Narasita.com- JAKARTA,— Ikatan Jurnalis Televisi Indonesia (IJTI) menggelar Konferensi Jurnalis Kampus Indonesia 2026 di Hall Dewan Pers, Jakarta, Kamis (4/6/2026). Kegiatan yang dihadiri ratusan mahasiswa dari berbagai perguruan tinggi di Jabodetabek itu menjadi ajang penguatan kapasitas dan regenerasi jurnalis muda di tengah tantangan disrupsi digital.

Konferensi yang ditujukan bagi pengelola Lembaga Pers Mahasiswa (LPM) dan mahasiswa Ilmu Komunikasi tersebut merupakan penyelenggaraan perdana di Jakarta. Kegiatan ini diinisiasi IJTI sebagai respons terhadap perkembangan teknologi yang mengubah lanskap industri media, sekaligus tekanan ekonomi global dan domestik yang memengaruhi keberlanjutan bisnis media.

Ketua Umum IJTI Herik Kurniawan mengatakan, keberadaan jurnalisme berkualitas semakin dibutuhkan di tengah derasnya arus informasi di media sosial.

“Di tengah gempuran media sosial yang terus menghantam masyarakat, muncul harapan dari ruang-ruang akademik. Jurnalis kampus menjadi motor penggerak sekaligus pilar masa depan yang akan meneruskan keberlanjutan jurnalisme profesional, independen, dan berintegritas,” ujar Herik.

Menurut dia, konferensi tersebut merupakan bentuk komitmen IJTI dalam mendampingi, membina, dan memperkuat ekosistem pers mahasiswa di Indonesia.

“Konferensi menjadi wadah strategis bagi para jurnalis muda untuk bertukar gagasan, meningkatkan kompetensi, dan merumuskan arah masa depan jurnalisme di Tanah Air,” katanya.

Dalam rangkaian kegiatan konferensi, IJTI juga menjalin kerja sama dengan Kementerian Ketenagakerjaan (Kemnaker) untuk meningkatkan kapasitas sumber daya manusia dalam menghadapi transformasi digital dan perkembangan teknologi kecerdasan buatan (Artificial Intelligence/AI).

Sekretaris Jenderal Kemnaker Cris Kuntadi mengatakan, kolaborasi tersebut diarahkan untuk menyiapkan generasi muda agar memiliki kompetensi yang relevan dengan perkembangan teknologi.

“Fokus utama kerja sama ini adalah menyiapkan generasi muda, khususnya jurnalis kampus, agar memiliki kompetensi yang relevan dengan perkembangan teknologi, termasuk pemanfaatan AI,” ujar Cris.

Komitmen tersebut ditandai dengan penandatanganan nota kesepahaman antara Sekretaris Jenderal Kemnaker Cris Kuntadi dan Ketua Umum IJTI Herik Kurniawan.

Nota kesepahaman yang berlaku selama tiga tahun itu mencakup pengembangan kapasitas sumber daya manusia, penguatan literasi ketenagakerjaan, serta pemanfaatan sarana dan prasarana pendukung.

Menurut Cris, media massa memiliki peran strategis dalam menyebarluaskan informasi ketenagakerjaan yang akurat, edukatif, dan mudah dipahami masyarakat.

“Kami di Kemnaker melihat bahwa disrupsi digital adalah keniscayaan yang harus dihadapi dengan kesiapan kompetensi.
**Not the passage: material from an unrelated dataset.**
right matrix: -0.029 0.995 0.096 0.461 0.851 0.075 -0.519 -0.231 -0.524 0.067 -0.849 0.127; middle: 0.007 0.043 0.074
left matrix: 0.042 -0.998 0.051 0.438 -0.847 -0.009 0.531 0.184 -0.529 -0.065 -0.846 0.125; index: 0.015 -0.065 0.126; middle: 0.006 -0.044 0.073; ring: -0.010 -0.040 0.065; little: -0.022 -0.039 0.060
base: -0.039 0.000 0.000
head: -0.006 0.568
Kolaborasi dengan IJTI ini sangat strategis untuk melakukan upskilling dan reskilling secara berkelanjutan,” katanya.

Selain membahas penguatan kapasitas jurnalis muda, Konferensi Jurnalis Kampus Indonesia 2026 juga menghasilkan sejumlah rekomendasi. Salah satunya adalah penolakan terhadap segala bentuk intervensi, intimidasi, maupun sensor dari pihak kampus maupun pihak eksternal yang dapat mencederai independensi dan kemerdekaan pers mahasiswa.

Peserta konferensi juga mendorong Dewan Pers untuk memberikan perlindungan terhadap pers kampus. Selain itu, konferensi menyerukan penguatan solidaritas antar-Lembaga Pers Mahasiswa guna saling melindungi, mendampingi, dan membela sesama anggota dari berbagai bentuk kriminalisasi terhadap karya jurnalistik.

Konferensi ini diharapkan menjadi momentum penguatan peran pers mahasiswa sebagai ruang pembelajaran jurnalistik sekaligus pilar regenerasi jurnalisme profesional di Indonesia.